The week has nearly come to a close (yes I know it is Monday, but I haven't gone to sleep yet so my week isn't entirely over), and what a weekend it has been. Saturday's pre-incubator session was yet another good one. The weekly organisation skills taught are really effective tools for organising your thoughts and ideas, regardless of whether it is a start-up, a tiny project, or even in your own personal life. But beyond that, this third week that I am in this course has really shown me how much of a greenhorn I am to the working world. It has exposed my lack of depth in my thoughts, and also how the train of thought that is running through my head during conversations or presentations isn't effective in drawing out the essence of what is important. Basically, I am an inexperienced thinker. It is an exposure to people who are more experienced, and have minds that are trained to think effectively and in a brilliant manner. Nonetheless, it has been a good time of observing and learning many things which I can better focus my thoughts on.

The coaching session with Rudi was also a good one. Rudi was kind enough to stay on for two hours to discuss even though the official time he had was one hour. Incidentally, I have a bag of assorted nuts which he bought and forgot to take back. Gotta return it to him this week. He offered one really great insight that offered a way to effectively distill my thoughts into words that can be expressed, and in doing so, allow me to better communicate my feelings, and my comfort and commitment level to anything that I am working on. It was a very simple statement, "Think about your values in relation to what you are doing." And it is true, our values govern us and how strongly we would want to do any particular thing. Understanding our values becomes a key to opening our feelings and our motivations. Yes, there is something called responsibility, but that too, is a personal value. In so saying, knowing our values will lead us to knowing how we feel about a particular task, and how much effort we would put into working on that task. It was something I needed to sit down, have some quiet time with myself, and evaluate what I would prefer to do in my life, that would make it more fulfilling.

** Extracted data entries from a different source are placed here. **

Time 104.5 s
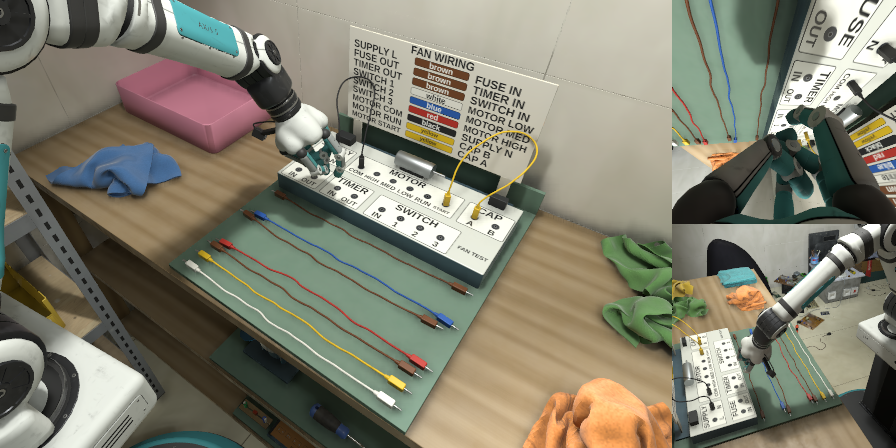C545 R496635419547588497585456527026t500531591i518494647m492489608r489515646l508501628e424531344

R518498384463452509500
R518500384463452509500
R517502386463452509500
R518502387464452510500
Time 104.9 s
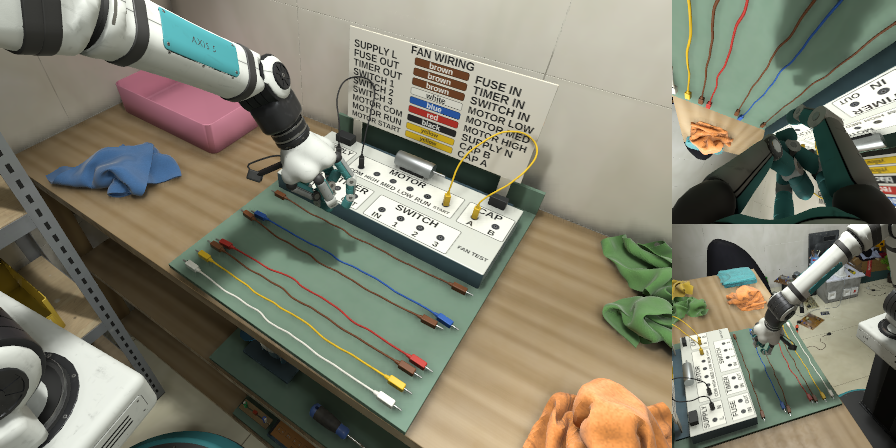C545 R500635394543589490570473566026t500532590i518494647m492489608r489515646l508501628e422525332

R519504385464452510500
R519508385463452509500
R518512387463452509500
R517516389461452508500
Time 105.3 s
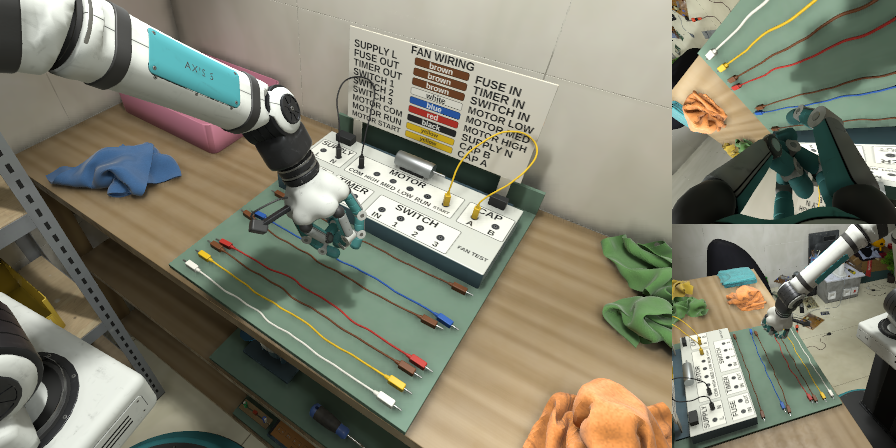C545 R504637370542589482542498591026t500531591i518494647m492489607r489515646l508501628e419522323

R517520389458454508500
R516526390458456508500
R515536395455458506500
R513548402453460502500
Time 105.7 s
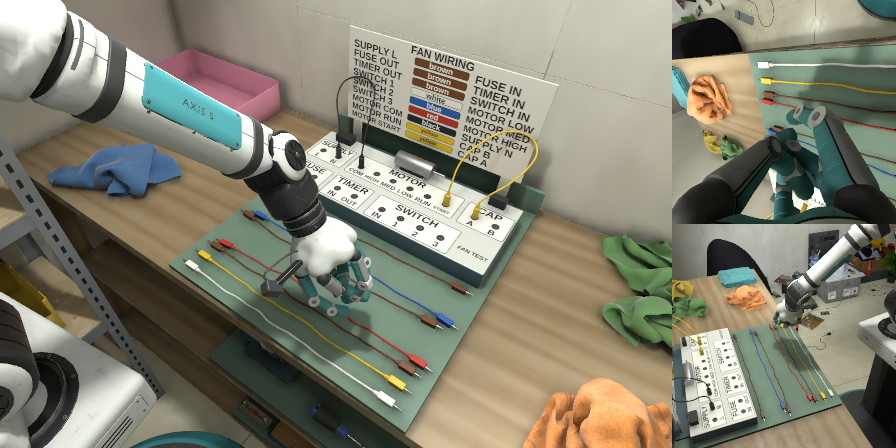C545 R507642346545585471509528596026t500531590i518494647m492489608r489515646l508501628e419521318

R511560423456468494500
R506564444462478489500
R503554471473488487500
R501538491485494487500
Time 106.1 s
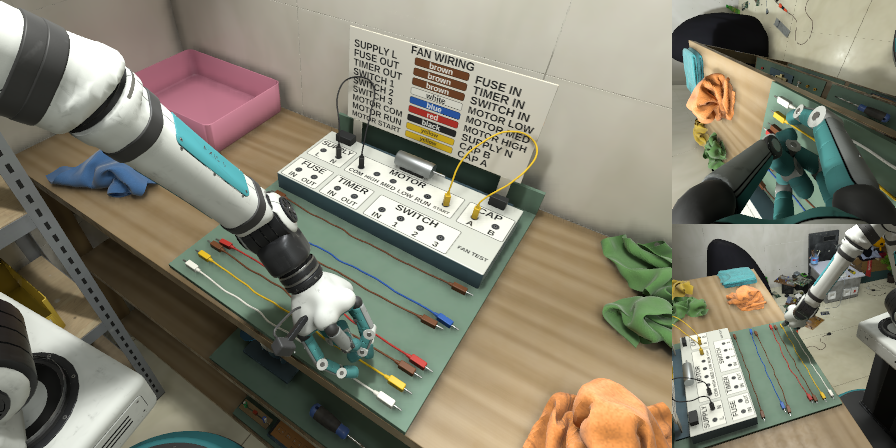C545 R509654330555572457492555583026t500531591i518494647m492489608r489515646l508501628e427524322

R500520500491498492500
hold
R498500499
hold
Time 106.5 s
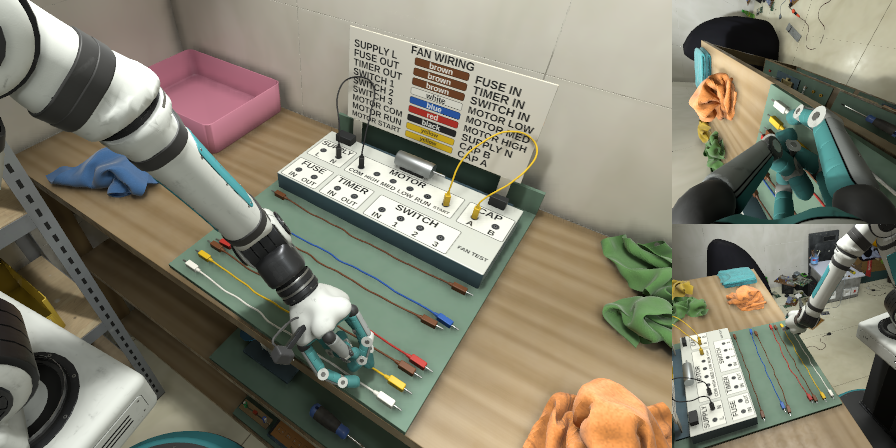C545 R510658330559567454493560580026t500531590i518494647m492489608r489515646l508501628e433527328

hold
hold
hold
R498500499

Another thought also went through my head in the course of the weekend: Pain (or discomfort) as a means for personal growth. Looking back in the year, as I have already written in numerous posts, I see myself really different in thinking and in living out my life as compared to last year. There was a whole deal of pain involved in my learning process through these few months. To put it in engineering terms, I was akin to a ball falling into a bowl and trying to find an equilibrium, and in the process, swinging from one end of the bowl to the other, and back again. It was a painful process of learning. When I stepped in to the pre-incubator for the third time, I was uncomfortable. The other participants were daunting. They had portfolios and accomplishments so good, that I am a nobody in comparison. Sure, it is not good to compare, but when you have nothing much to offer to them, it seems just a tad bit wrong to be there and sponging off their knowledge without giving anything in return. But I digress, this discomfort is something that I should brace myself for, in order to learn and grow, as much as I heavily dislike being a newbie (in games, or the first day at work, or the first day in school, etc). I should continue to embrace this discomfort, but this time, with the expectation to expect it, in order to grow.

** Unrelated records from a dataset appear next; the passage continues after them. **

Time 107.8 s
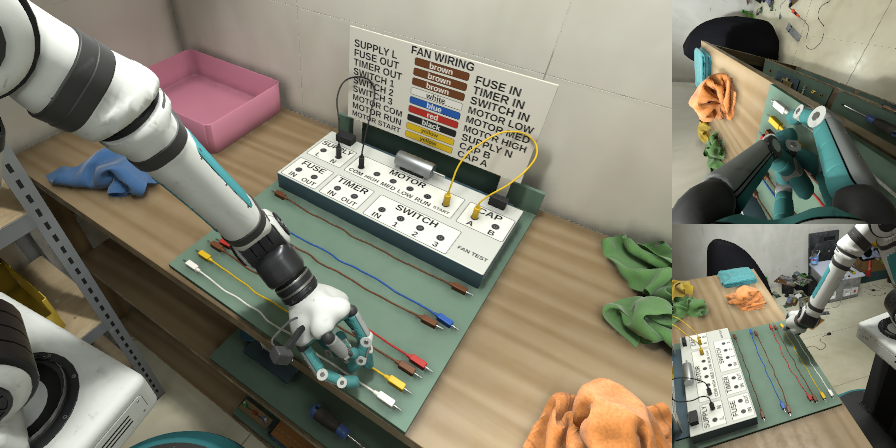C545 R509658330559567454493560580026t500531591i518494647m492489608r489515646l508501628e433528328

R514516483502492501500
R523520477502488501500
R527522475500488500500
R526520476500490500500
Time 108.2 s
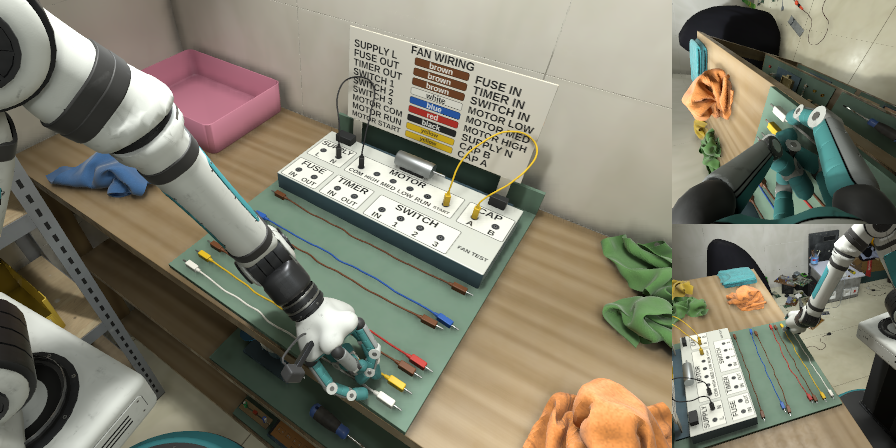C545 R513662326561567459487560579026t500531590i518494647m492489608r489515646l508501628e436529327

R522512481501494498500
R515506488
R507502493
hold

Church was a relatively good affair this week. (How could church not be good?) The choir presentation ended up being subdued, which was really quite disappointing because as much as I would try to sing louder, I have to match the voice level of the rest of the group. It really could have been better considering we had close to 10 practices for it. But then again some of them were not feeling well so I guess, we should do better next time. Nerizza shared quite a few things today as well, and that unveiled a side of her which I hadn't yet seen. It was a reminder as well, that I should empathise, and really put myself in the shoes of others in things big and small alike, before speaking or assuming or judging them. It is being a good listener. James 1:19 mentions this: "Wherefore, my beloved brethren, let every man be swift to hear, slow to speak, slow to wrath". Another timely reminder for me again, no doubt. Sharing with preacher's wife is always good. It always feels great to share my thoughts and feelings with her and get her to laugh alongside me. It's a real comfort to be able to share my feelings so openly, and not even to ask for any form of advice, but to ease my worries and burdens.

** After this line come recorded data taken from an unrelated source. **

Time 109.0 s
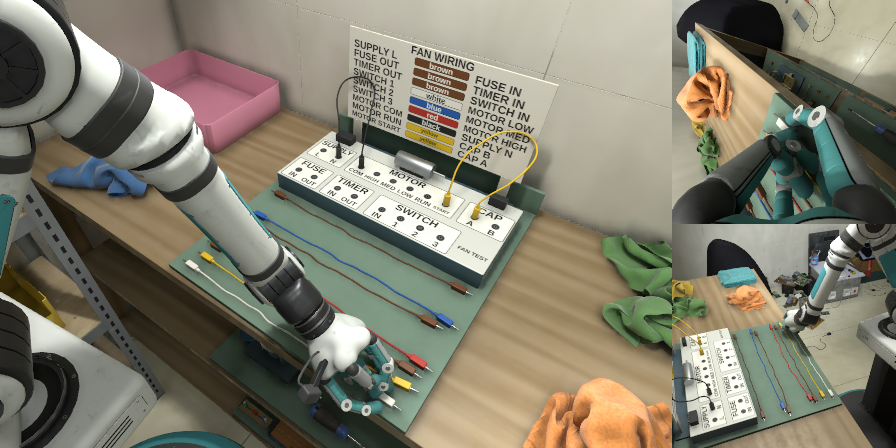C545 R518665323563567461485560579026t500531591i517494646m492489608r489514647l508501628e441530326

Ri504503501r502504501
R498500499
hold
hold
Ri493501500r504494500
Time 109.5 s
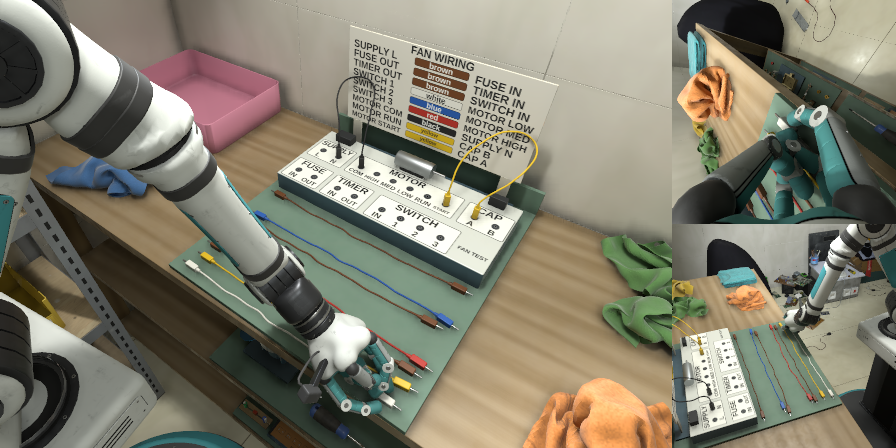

The takeaways this week are plenty: I have to listen more, speak slower, and put myself in others' shoes. I will need to cultivate the fruit of the Spirit, of meekness and longsuffering, to be tactful instead of brash, to be firm with my values yet polite and considerate, to be impartial, yet kind. I will need to not shy away from uncomfortable situations, and take them as learning opportunities. Many of these are not alien to me, I have encountered them before. But there is still so much I can develop in these aspects that there is really no time to be proud of where I currently stand.

Another week beckons, with my worries and cares carried forward. But there is still so much to learn, so much to develop, so much to change for the better.